Most things we've learned so far to do manually, such as device method composition, message caching, and commitments for message verification, are handled automatically by message@1.0, process@1.0, and scheduler@1.0.

You can spawn a process, schedule messages to process slots, and compute the process state going through the allocated messages using multiple execution devices with stack@1.0.

Let's create a new custom device dev_inc.erl.

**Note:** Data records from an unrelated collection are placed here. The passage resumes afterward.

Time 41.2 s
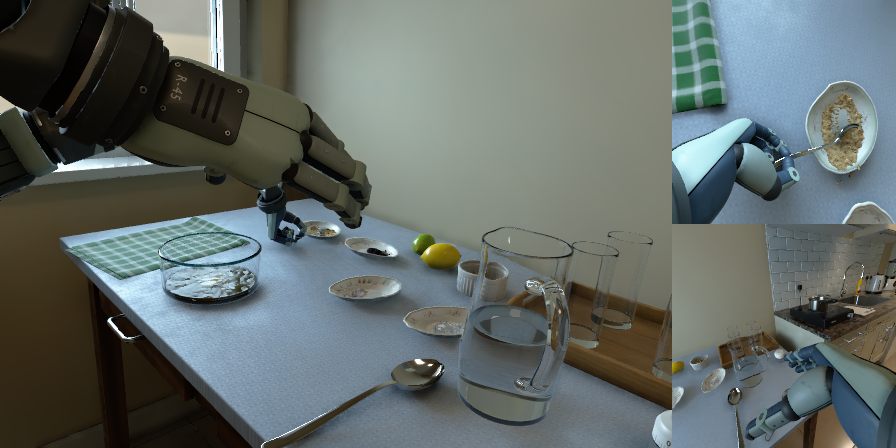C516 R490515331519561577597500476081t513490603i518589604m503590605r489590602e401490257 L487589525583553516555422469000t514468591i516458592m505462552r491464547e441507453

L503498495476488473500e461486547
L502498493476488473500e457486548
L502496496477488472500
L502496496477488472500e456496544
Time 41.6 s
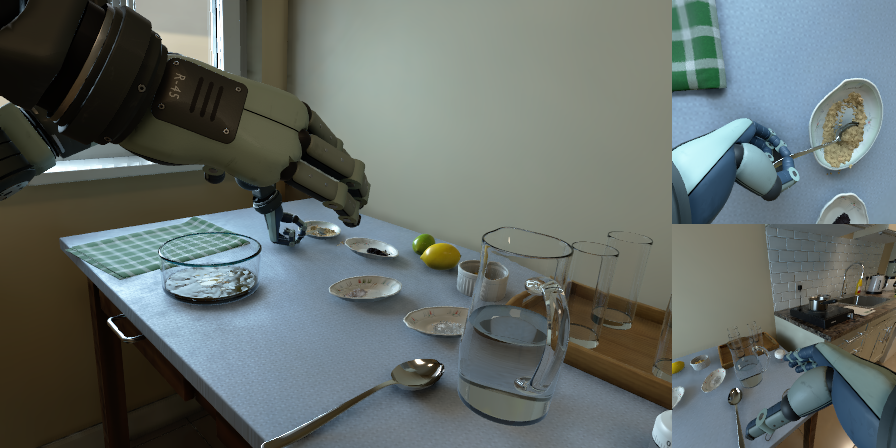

The minimum viable device to be compatible with process@1.0 requires 4 methods:

init, normalize, compute, and snapshot.

/HyperBEAM/src/dev_inc.erl
-module(dev_inc).
-export([ compute/3, init/3, snapshot/3, normalize/3 ]).
-include_lib("eunit/include/eunit.hrl").
-include("include/hb.hrl").
 
compute(Msg1, Msg2, Opts) ->
  Num = maps:get(<<"num">>, Msg1),
  {ok, hb_ao:set( Msg1, #{ <<"num">> => Num + 1 }, Opts )}.
 
init(Msg, Msg2, Opts) -> 
  {ok, hb_ao:set(Msg, #{ <<"num">> => 0 }, Opts)}.
 
snapshot(Msg, _Msg2, _Opts) -> {ok, Msg}.
 
normalize(Msg, _Msg2, _Opts) -> {ok, Msg}.

Don't forget to add it to preloaded_devices in hb_opts.erl.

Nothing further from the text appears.